En son Palais, ce 31 décembre 2017, comme à l’accoutumée le chef de l’Etat a servi son discours du Nouvel an au peuple sénégalais. Une adresse à la Nation parmi les plus concis depuis son accession à la magistrature suprême. Sur la forme, Macky Sall était dans son époque. Sur le fond, ceux qui ont écouté le président de la République ont eu l’impression de « boire » du réchauffé pour ne pas dire d’un assemblage des communiqués du Conseil des ministres de l’année 2017. Le président Macky Sall n’a rien dit qui n’est déjà était bassiné par lui-même, ses ministres, ses nombreux collaborateurs ou souteneurs politiques. De long en large, de la politique pour l’emploi en passant par la santé, l’éducation et le PSE, le locataire du Palais de l’avenue Leopold Senghor a récité l’habituelle litanie d’un pouvoir qui croit déjà détenir son bilan définitif pour 2019. Il en restera quoi?

La rue a l’habitude de seriner qu’au Sénégal, les partis au pouvoir ne travaillent pas la dernière année précédant l’élection présidentielle. Serait-ce le cas pour 2018 et la dernière ligne droite (?) vers l’élection présidentielle de 2019? On pourrait le croire. Un Directeur général d’une grande structure nationale a été surpris hier en train de dire que désormais seule la réélection du président Macky Sall lui importe. Dans le Macky, il n’est pas le seul à raisonner ainsi. Cet état d’esprit est d’ailleurs antérieur à l’année 2018. Il a toujours habité les tenants du pouvoir qui singent ce qui a existé ici hier, avant-hier et à l’époque. La campagne électorale de 2019, c’est déjà maintenant.

Macky Sall est convaincu que son bilan pourrait le propulser sur l’autoroute 2019-2024. Un second mandat qui pourrait être porté par ses réalisations post-wadistes et son PSE qui a fini de demeurer dans le conscient local. Sur le plan politique, l’idée du dialogue national relancée par le pouvoir n’est qu’un moyen de soupeser une dernière fois la capacité de l’opposition à s’entendre sur l’essentiel. Le pouvoir en place n’a rien à perdre à voir le dialogue national partir en fumée. Cela ne participerait qu’à installer un flou qui pourrait lui permettre de « confisquer » au moment voulu le pouvoir. Deuxième dessein de tout pouvoir normal ayant conquis démocratiquement les urnes. Il ne faut pas se tromper: Macky Sall a autour de lui des alliés faibles qui, paradoxalement, sont à même de lui garantir tous les possibles. N’est-ce pas messieurs Tanor Dieng et Moustapha Niasse?

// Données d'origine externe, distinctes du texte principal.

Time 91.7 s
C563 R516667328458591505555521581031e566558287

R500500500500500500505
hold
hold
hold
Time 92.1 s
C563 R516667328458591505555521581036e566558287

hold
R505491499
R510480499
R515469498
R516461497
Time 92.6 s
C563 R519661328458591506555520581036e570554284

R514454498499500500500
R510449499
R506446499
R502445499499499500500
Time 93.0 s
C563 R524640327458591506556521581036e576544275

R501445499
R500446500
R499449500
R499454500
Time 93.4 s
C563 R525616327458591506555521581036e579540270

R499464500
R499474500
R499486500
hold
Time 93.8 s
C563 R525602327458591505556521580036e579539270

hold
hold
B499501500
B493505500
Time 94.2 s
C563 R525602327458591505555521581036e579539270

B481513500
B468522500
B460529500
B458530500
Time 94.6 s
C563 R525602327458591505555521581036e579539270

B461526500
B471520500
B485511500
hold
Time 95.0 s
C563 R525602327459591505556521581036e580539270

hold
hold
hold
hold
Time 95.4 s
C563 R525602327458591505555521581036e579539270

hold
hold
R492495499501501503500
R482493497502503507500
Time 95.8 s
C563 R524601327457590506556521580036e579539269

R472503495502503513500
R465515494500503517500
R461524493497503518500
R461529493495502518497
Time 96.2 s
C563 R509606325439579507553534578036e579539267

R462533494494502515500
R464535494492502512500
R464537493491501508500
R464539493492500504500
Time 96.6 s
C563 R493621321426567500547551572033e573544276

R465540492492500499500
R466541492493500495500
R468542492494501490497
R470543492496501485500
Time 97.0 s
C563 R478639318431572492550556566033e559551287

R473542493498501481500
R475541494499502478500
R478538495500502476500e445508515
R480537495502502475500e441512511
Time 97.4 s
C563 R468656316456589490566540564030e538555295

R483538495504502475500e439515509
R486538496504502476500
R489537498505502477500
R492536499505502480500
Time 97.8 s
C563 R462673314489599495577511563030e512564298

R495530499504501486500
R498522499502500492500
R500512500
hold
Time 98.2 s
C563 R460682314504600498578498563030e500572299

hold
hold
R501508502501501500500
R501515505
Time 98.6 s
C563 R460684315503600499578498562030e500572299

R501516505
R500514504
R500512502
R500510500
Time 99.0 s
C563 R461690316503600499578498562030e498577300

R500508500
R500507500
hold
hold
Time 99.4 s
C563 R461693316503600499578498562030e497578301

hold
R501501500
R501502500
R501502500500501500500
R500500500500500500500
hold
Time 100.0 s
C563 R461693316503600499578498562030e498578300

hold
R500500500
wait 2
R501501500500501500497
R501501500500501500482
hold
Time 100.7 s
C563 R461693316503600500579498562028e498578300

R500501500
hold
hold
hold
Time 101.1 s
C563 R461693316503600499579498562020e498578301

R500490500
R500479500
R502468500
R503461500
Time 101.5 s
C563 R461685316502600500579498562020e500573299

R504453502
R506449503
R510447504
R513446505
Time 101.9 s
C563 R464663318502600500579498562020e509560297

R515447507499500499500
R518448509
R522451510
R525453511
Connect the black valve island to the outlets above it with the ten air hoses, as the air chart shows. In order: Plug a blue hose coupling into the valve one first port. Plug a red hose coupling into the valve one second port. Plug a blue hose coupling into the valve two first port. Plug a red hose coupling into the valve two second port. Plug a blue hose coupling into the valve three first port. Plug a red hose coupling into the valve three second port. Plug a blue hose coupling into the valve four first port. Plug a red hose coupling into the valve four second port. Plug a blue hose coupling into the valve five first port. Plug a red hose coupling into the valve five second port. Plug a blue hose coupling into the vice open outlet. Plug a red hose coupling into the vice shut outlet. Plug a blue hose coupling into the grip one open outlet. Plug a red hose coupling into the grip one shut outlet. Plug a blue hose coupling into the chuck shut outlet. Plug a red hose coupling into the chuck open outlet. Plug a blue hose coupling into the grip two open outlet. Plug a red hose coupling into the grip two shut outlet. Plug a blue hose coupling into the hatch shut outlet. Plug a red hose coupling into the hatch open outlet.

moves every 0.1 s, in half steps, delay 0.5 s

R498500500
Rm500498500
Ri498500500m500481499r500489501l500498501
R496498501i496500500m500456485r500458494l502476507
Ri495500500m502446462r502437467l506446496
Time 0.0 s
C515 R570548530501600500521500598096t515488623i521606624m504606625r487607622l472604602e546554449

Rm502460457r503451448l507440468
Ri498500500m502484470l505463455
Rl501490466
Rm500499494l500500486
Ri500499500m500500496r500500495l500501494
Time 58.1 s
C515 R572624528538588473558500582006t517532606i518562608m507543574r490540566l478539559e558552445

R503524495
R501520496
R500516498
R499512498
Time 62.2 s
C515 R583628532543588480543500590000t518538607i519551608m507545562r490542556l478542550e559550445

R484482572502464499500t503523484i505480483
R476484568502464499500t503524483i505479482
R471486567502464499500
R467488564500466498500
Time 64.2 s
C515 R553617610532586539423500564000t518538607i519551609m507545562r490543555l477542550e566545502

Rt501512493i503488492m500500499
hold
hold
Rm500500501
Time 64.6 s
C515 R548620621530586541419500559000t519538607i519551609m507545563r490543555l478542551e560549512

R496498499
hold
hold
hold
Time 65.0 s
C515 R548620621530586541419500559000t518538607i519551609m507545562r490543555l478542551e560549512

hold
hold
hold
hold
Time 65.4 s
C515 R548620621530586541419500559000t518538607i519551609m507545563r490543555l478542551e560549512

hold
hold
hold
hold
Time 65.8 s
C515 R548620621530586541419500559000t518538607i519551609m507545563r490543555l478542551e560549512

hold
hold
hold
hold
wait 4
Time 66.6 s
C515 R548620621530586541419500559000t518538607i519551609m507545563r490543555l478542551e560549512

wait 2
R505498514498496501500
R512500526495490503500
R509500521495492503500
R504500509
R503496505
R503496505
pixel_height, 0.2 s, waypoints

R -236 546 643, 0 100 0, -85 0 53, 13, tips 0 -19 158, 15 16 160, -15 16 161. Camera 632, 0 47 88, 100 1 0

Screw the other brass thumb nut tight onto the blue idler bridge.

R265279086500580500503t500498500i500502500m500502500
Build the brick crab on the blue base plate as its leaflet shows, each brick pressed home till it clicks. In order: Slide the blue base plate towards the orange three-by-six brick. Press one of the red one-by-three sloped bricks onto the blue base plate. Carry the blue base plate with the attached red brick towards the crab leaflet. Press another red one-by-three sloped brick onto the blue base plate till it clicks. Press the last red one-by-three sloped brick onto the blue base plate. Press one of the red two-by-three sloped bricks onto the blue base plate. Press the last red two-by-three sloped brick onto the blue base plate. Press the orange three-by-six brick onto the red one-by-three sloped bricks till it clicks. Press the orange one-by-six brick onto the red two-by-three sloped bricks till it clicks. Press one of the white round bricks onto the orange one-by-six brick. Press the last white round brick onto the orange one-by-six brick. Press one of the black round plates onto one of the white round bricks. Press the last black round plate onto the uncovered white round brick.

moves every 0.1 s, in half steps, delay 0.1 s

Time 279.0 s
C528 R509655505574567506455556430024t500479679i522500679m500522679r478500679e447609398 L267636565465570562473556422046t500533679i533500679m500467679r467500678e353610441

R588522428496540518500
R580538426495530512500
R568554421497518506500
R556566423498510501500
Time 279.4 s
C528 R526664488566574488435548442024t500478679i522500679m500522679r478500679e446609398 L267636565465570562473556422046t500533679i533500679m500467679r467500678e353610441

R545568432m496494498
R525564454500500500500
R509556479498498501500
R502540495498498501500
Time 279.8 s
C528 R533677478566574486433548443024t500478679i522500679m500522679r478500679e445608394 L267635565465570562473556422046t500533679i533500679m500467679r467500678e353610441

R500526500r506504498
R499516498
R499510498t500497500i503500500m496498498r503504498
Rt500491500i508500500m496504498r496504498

Reste les affaires courantes à expédier: inaugurer par ci par là, évacuer le procès Khalifa Sall, finir les derniers chantiers, massifier l’Apr et Benno Bokk Yakaar, convaincre tous les sceptiques et éviter de commettre les erreurs de tous bords qui pourraient saper les acquis. Ce sont des voeux pieux que Macky Sall a émis entre les lignes dans son adresse à la Nation. Reste le choix du peuple souverain et sa vision des choses dans ce Sénégal happé de toutes parts par des vents contraires qui pourraient piétiner les calculs politiques les plus élaborés. Alors, méfiance!